A new arXiv preprint argues agent skills are untrusted code until verified. The runtime should enforce verification as default, not infer trust from origin or signature.
Key facts
- Skills are untrusted code until verified, per the paper.
- HITL degrades to rubber-stamping at non-trivial scale.
- Trust from signature repeats SolarWinds supply-chain pattern.
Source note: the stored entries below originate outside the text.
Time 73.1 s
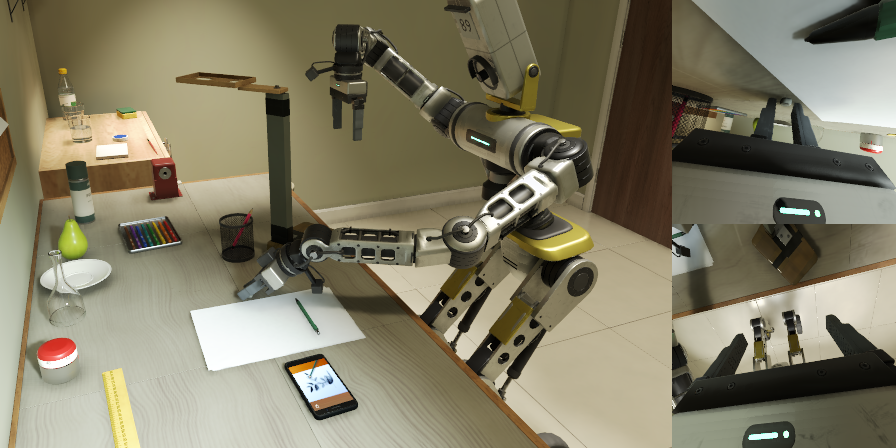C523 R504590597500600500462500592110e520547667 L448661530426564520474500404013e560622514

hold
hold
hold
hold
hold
- Paper proposes SKILL.md manifest for permission declaration.
The paper, flagged by AI researcher @omarsar0, proposes a security model where agent runtimes treat skills as first-class deployment artifacts with explicit verification gates. The core claim: without verification, human-in-the-loop (HITL) systems must fire on every irreversible call, which at scale degrades into rubber-stamping — operators approving requests they cannot realistically audit.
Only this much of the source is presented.